ソリを家に止めたと思ったら、あっという間に部屋に移動しているサンタさん。
次々にプレゼントを配るサンタさんを見て、
「とにかく一晩で、子どもたちみんなのところへ行かなくてはならないのです。その速いことと言ったらありません。こんなに速いのでは、みんながサンタクロースを見たことがないのも当たり前です。」
というように、子どもたちが疑問に思っているところが具体的に描かれていて、とても納得感があるのです。
特に煙突から入らなかったり、子ども部屋が現代風なのは、日本の子どもたちには古典的なサンタさんより納得感があるかもしれません。

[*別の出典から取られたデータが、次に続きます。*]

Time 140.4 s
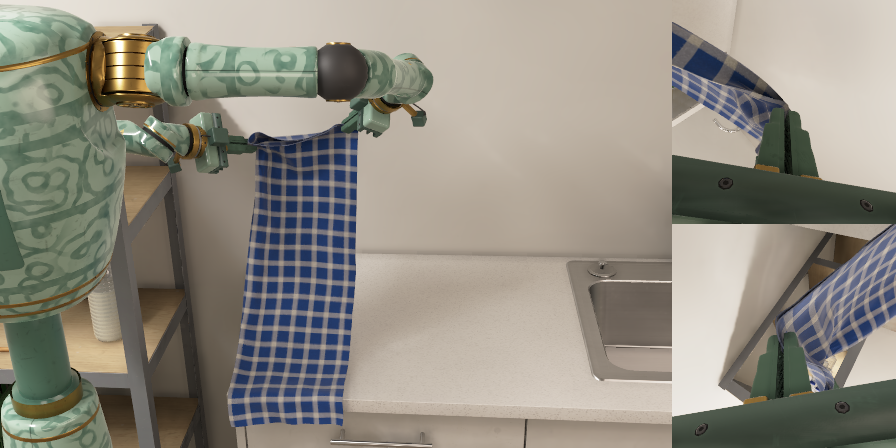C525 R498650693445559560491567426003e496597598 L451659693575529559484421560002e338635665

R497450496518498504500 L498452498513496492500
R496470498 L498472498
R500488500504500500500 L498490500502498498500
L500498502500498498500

同時に、部屋の中ではそれぞれの子どもの手紙をきちんと読み、プレゼントを袋の中から選ぶなど、プレゼントを靴下にいれるまでの過程がしっかりと描かれます。
これも、サンタさんが凄い速さで配る中でも、自分たちの願いを一つ一つ聞いてくれているのが伝わってきます。
ポケットに入った子ネコと一緒に、サンタさんの仕事を見ることで、どんなことをしているかが具体的にわかり、サンタさんの優しさに、サンタさんのことをより好きになってしまうところも、この絵本のとても素敵なところです。
女の子も子ネコも幸せな温かい結末
さて、そんなサンタさんでも、困ることがあります。
それが「友だちができたら嬉しい」というお願い。
おもちゃは配れるけれど、友だちは配れません。
そんな時、この願いを解決する方法が見つかりました。
この結末も、この絵本のとびきり素敵なところです。
なにより、結末自体よりも、その過程が素敵なのです。
けっして、サンタさんの思い付きでそうなったわけではありません。
子ネコからのメッセージが最初にあったのです。
「女の子の友だちがいなくて寂しい」という気持ちに、共感しかわいそうだと鳴く子ネコ。
そこが出発点となって、この結末に辿り着いたからこそ、とても納得感があり、温かさを感じ、心から「よかった」と思えるのでしょう。
このそれぞれの気持ちを、みんな汲み取った末に迎えたこの結末も、この絵本のとても素敵なところです。
二言まとめ
子ネコの表情の豊かさから、辛さ、安心、驚き、嬉しさ、色々な気持ちに感情移入させてくれる。
サンタさん、子ネコ、女の子、出てくる人たち全員の気持ちを大切にしてくれる、とても温かなクリスマス絵本です。